Dengan pidato berjudul “Pengelolaan Sedimentasi Waduk dalam Konteks Pembangunan Sumber Daya Air Berkelanjutan”, Ketua Pengelola Program Magister dan Doktor Program Studi Teknik Sipil UGM ini menjelaskan untuk memenuhi berbagai kebutuhan, Indonesia dalam waktu dekat akan memiliki beberapa bendungan baru. Bendungan yang dimaksud, di antaranya adalah bendungan Jatigede di Jawa Barat, Karian di Banten, dan Benel di Bali.

Di samping itu, pemerintah juga merencanakan pembangunan beberapa bendungan lain, yakni Beriwit dan Marangkayu di Kalimantan Timur, Ponre-Ponre di Sulawesi, Haekrit di Nusa Tenggara Timur, dan Kauliling di Nanggroe Aceh Darussalam. “Selain itu, pemerintah merencanakan pembangunan serupa, berupa Bendungan Upper Cisokan Pumped Storage di Jawa Barat dan Bendungan PLTA Asahan 3 di Sumatra Utara,” ujar pria kelahiran Kudus, 13 Agustus 1963 ini.

Menurut Bambang Kironoto, hasil penelitian terhadap waduk di dunia menunjukkan laju sedimentasinya sering kali lebih cepat dari yang direncanakan. Data statistik terhadap sebelas waduk di India dengan kapasitas lebih besar dari 1 km³ memperlihatkan hampir semua waduk terisi sedimen lebih cepat dari yang direncanakan, dengan rentang 130-1.650%.

Kejadian serupa terjadi pada waduk-waduk di Indonesia, seperti Waduk Pangsar Sudirman (Mrica), Saguling, dan Wonogiri. Waduk Wonogiri bahkan telah mendapat sorotan media massa akhir-akhir ini sehubungan dengan terjadinya sedimentasi waduk yang terlalu cepat. Waduk Wonogiri yang semula direncanakan mampu beroperasi selama 100 tahun, ternyata baru beroperasi selama 20 tahunan telah mengalami permasalahan. “Selama 22 tahun, dari tahun 1982 sampai 2004, laju sedimentasi Waduk Wonogiri rata-rata mencapai 7,5 juta m³ per tahun, jauh lebih besar dari yang direncanakan, yang diperkirakan 1,2 juta m³ per tahun,” urainya.

Di samping faktor kegagalan kegiatan konservasi di daerah tangkapan air waduk, penyebab lain adalah ketidakakuratan prediksi sedimen dengan kenyataan terkait dengan ketidakcukupan data yang digunakan, baik karena perhitungan sedimen yang terlalu pendek atau memang karena kualitas yang kurang akurat. Dalam SNI 03-6737-2002 tentang metode perhitungan awal laju sedimentasi waduk di Indonesia disebutkan setidaknya dibutuhkan data sedimen minimal 10 tahun agar dapat mengestimasi dengan baik sedimen yang masuk ke dalam waduk.

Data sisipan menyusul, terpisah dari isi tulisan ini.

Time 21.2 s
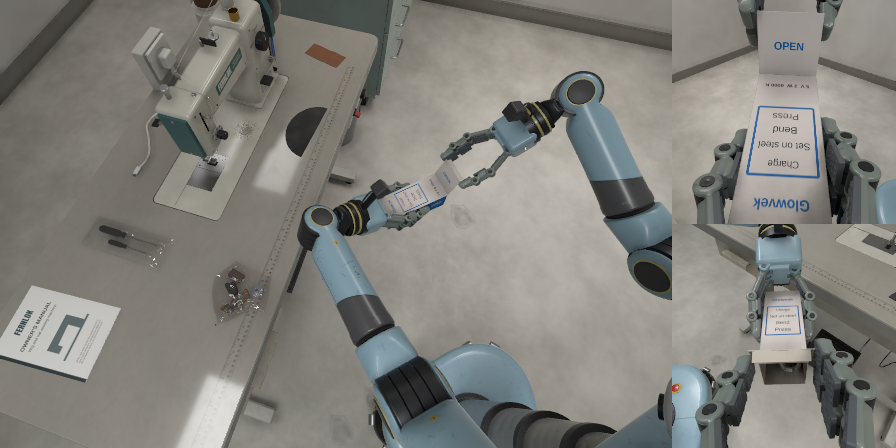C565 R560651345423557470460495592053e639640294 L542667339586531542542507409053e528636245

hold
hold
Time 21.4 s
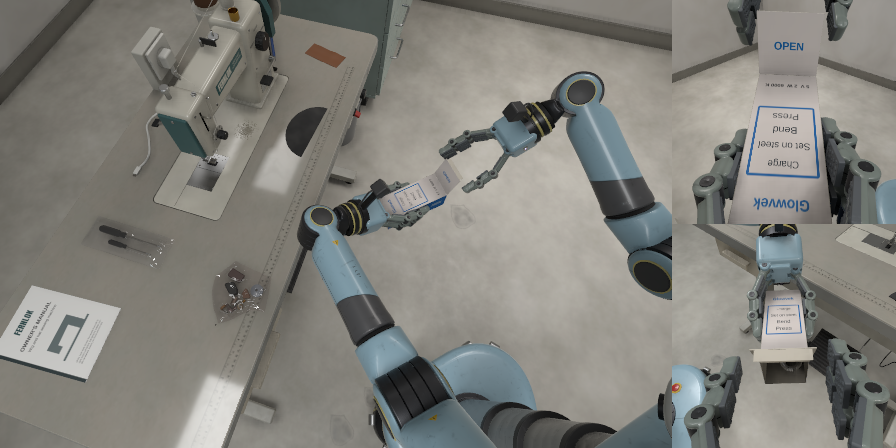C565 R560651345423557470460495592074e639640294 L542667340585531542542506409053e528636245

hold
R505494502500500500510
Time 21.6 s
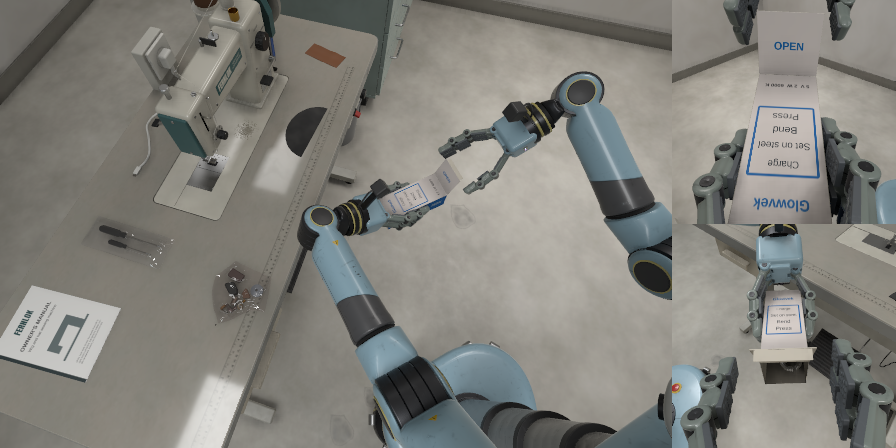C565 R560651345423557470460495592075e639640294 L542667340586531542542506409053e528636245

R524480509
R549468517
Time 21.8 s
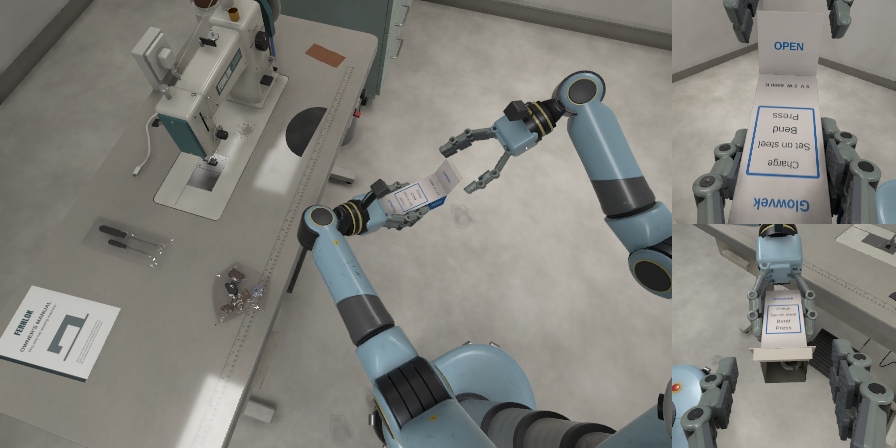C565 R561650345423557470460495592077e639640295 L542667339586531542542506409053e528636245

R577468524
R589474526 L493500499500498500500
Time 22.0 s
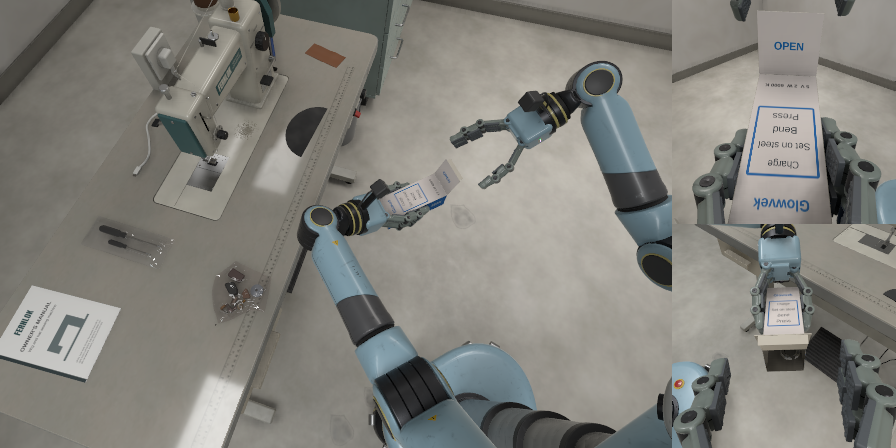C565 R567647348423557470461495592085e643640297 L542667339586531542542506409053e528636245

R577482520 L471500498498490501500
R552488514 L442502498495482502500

Pengelolaan daerah tangkapan air, kata suami dr. Nunuk Sutiyati ini, sering kali dianjurkan sebagai cara terbaik untuk mengatasi permasalahan sedimentasi waduk. Penekanan laju erosi di daerah tangkapan waduk ini dapat dilakukan dengan teknik konservasi, baik secara mekanis maupun vegetatif, atau kombinasi dari keduanya.

“Penekanan laju erosi di daerah tangkapan akan berhasil dengan baik bila gangguan aktivitas manusia terhadap lahan di kawasan hulu dapat dikurangi atau ditekan serendah mungkin. Namun, justru yang terjadi pemanfaatan lahan bertambang seiring pembangunan bendungan baru yang diikuti dengan pembukaan lahan untuk akses jalan konstruksi, pembukaan lahan untuk pengembangan kawasan wisata, dan lain-lain,” terang ayah Helvina Vika Utami dan Irfan Dwiki Bhaswara ini. (Humas UGM/ Agung)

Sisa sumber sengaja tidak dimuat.